Late last year we spent a fun couple of days flying long-haul with Finnair and interviewing the head of their flagship Airbus A350 fleet. But we never actually flew the A350 ourselves, since Finnair’s US routes were all handled by their older A330s. That changed a month ago, when Finnair re-launched flights to LAX after a long hiatus and gave the honor to the A350. Obviously we weren’t going to miss the chance to cover the inaugural, and the folks at Finnair gave us the chance.
The onboard product lived up to the hype, with universal aisle access, lie-flat seats, Nordic style, and even a northern lights simulation on the ceiling. And it was just as fun covering Finnair’s pre-flight festivities on the ground. Clearly this route was a big deal for the Finnair team, getting the honorific flight numbers AY01 and AY02.
Read on for the full scoop on Finnair’s (re)inaugural celebration of its service from Los Angeles to Helsinki.
I had barely walked through the doors at LAX’s Thomas Bradley International Terminal when I saw signs of the day’s celebrations: white and blue balloons around Finnair’s check-in counters.
Compared with most of LAX’s other terminals, TBIT is fresher and airier.
Finnair’s business class passengers get access to the OneWorld Alliance lounge — a solid place to recharge and relax with a drink and maybe grab a bite to eat.
I walked up to the gate and — BAM — the Finnair A350’s bandit mask cockpit was staring me in the face.
The ribbon cutting ceremony started with some words from Ossi Karuvaara, Finnair’s Director of US Airports.
And the short ceremony ended the way ribbon cuttings always do: with a big pair of golden scissors.
Passengers got to enjoy a hearty cake, fruit, and snack spread.
With that, it was time to head down the jetway!
Onboard the Finnair A350
Consider me dazzled.
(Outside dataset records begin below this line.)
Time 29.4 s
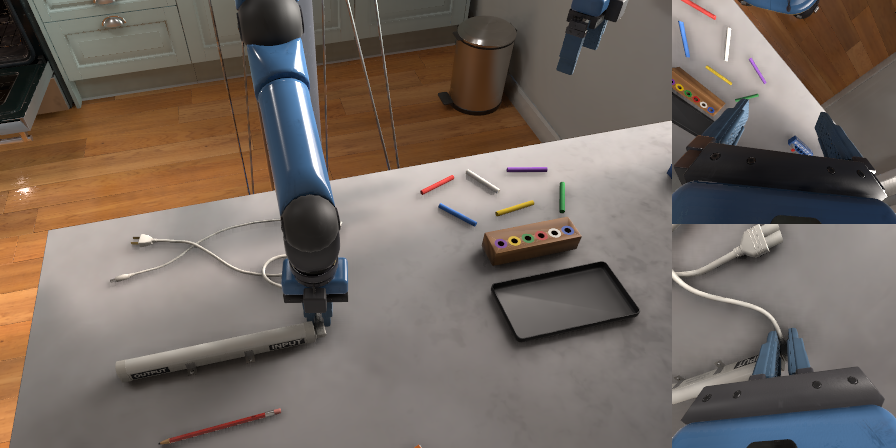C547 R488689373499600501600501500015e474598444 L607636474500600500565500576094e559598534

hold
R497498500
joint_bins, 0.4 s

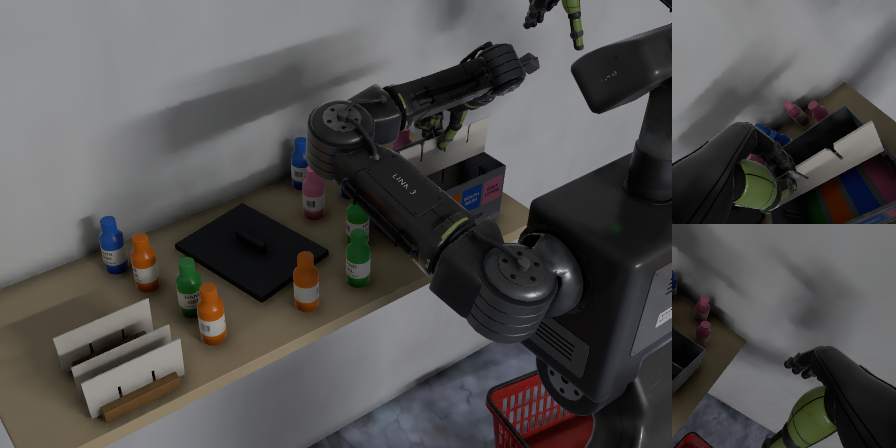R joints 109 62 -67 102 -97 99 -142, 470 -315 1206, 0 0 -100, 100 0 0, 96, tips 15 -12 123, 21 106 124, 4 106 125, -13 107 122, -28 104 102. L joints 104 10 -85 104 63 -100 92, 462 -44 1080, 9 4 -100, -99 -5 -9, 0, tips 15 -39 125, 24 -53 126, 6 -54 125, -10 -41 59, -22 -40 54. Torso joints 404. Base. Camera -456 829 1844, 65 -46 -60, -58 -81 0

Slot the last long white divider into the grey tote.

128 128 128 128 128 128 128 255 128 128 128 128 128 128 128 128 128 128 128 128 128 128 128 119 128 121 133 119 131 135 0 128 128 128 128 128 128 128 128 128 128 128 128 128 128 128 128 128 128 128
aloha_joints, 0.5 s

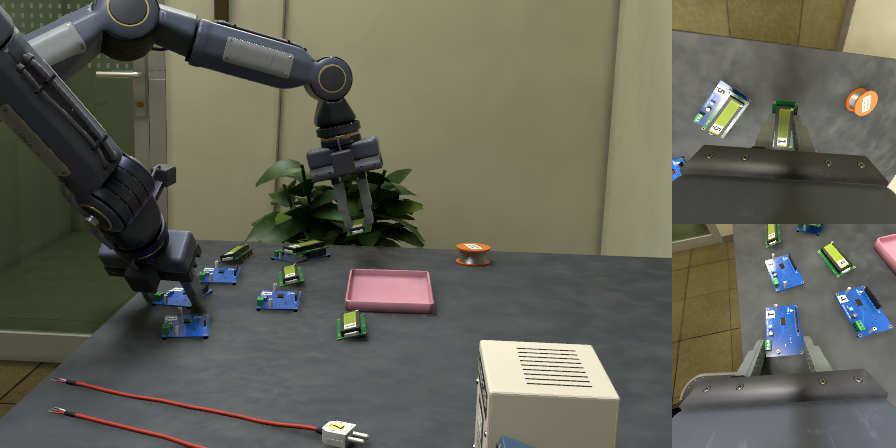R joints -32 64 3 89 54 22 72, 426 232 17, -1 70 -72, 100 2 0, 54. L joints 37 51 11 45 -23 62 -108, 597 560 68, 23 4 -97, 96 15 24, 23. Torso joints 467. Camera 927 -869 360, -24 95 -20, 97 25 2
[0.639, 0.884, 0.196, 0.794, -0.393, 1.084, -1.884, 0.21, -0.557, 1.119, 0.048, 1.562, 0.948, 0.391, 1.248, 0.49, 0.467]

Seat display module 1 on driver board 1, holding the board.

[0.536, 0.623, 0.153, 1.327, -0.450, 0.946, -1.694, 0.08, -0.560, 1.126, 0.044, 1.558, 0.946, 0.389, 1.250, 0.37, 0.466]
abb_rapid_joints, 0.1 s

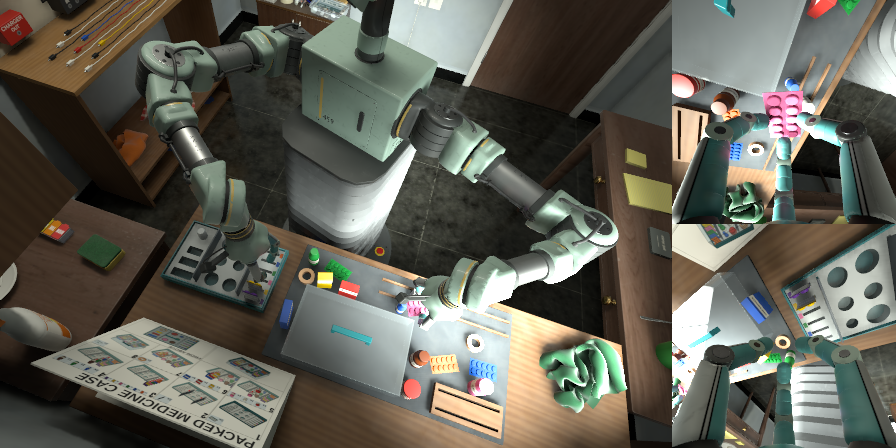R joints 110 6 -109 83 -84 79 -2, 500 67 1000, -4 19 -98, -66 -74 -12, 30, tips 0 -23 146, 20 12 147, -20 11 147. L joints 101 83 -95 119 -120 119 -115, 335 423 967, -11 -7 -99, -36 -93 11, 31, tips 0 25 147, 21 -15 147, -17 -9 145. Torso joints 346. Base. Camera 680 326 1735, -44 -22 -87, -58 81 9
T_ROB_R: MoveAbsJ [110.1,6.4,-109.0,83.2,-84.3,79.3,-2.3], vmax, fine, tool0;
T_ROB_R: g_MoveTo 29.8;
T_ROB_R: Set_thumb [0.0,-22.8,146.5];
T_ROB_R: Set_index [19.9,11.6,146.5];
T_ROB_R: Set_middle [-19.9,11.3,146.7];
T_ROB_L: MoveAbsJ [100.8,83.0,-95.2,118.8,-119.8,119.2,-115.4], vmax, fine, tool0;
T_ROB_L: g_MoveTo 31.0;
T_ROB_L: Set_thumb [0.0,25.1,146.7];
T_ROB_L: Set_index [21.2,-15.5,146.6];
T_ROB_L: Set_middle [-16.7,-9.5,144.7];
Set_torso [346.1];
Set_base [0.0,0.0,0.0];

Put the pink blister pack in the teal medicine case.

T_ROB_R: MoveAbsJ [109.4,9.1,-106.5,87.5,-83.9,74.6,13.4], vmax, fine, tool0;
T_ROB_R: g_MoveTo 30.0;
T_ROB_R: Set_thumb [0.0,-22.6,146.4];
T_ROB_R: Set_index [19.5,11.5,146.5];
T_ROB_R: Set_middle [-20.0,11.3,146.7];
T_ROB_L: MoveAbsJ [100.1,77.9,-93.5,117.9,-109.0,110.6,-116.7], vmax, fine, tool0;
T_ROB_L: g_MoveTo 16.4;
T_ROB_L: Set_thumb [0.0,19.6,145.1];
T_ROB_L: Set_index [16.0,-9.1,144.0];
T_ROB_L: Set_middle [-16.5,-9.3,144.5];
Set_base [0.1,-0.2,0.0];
Finnair’s A350 cabin design looked great and did the airline’s Nordic roots justice. There’s lots of light tones with deep blue accents — in line with the fleet’s exterior paint job.
The reverse-herringbone seat layout gives every passenger direct aisle access.
All of Finnair’s A350s have eight rows of business class seats between the first and second set of doors. The cabin feels extra spacious since Finnair eliminated storage bins over the center section. The bins on the side of the cabin were plenty large enough to handle everyone’s carry-on bags.
Some of the airline’s A350s have a second business class mini-cabin behind the main one. That cabin has a more secluded feel, but it gets all the economy class foot traffic during boarding.
I was assigned one of the window seats in the mini-cabin — seat 11A. I had two windows to myself and plenty of personal space.
It’s not as private as “suites” with doors like Qatar’s QSuites or Delta’s A350 suites. But compared with most business class seats the privacy factor was still pretty good. I could easily see the person seated across the aisle from me but otherwise nobody else. Anyways Finnair seems like it was going for an open, airy cabin feel over total privacy.
Be aware: these seats’ lap belts are bulky.
The panel beside each seat has a nook with a hook for hanging headphones as well as a reading light, USB port, power outlet, seat controls, and a remote for the entertainment system.
Size-wise the footwell was generous. Relative to the seat it curved slightly to one side, which made sleeping on my side easier when facing the window than when facing the aisle.
The center section of the lie-flat bed is broad. Since these planes are new the seat padding is still on the firm side.
Taking a peek back at economy, the 18-inch-wide seats looked fresh. In particular the seatback entertainment screens were high-res and relatively large. Also the space under the seat wasn’t cluttered by misaligned seat pylons or big boxes for the entertainment systems.
Finnair’s first few rows of economy are an “Economy Comfort” product with a bit of extra legroom. There’s no true long-haul premium economy product on Finnair’s long-haul fleet … yet.
Finnair scheduled its LAX flights with less than two hours turnaround time on the ground. Given the congestion and frequent delays at LAX, that’s ambitious. Our flight ended up leaving a bit late, but it (and most of Finnair’s LAX-HEL flights since) made up most of the time in the air.
The sun had set just before we pushed back, but LA looks amazing from the air whether it’s day or nighttime.
Inflight Service Begins
In lieu of printed menus — which didn’t get to LA in time for this inaugural flight — flight attendants took a knee by each passenger and explained the meal options.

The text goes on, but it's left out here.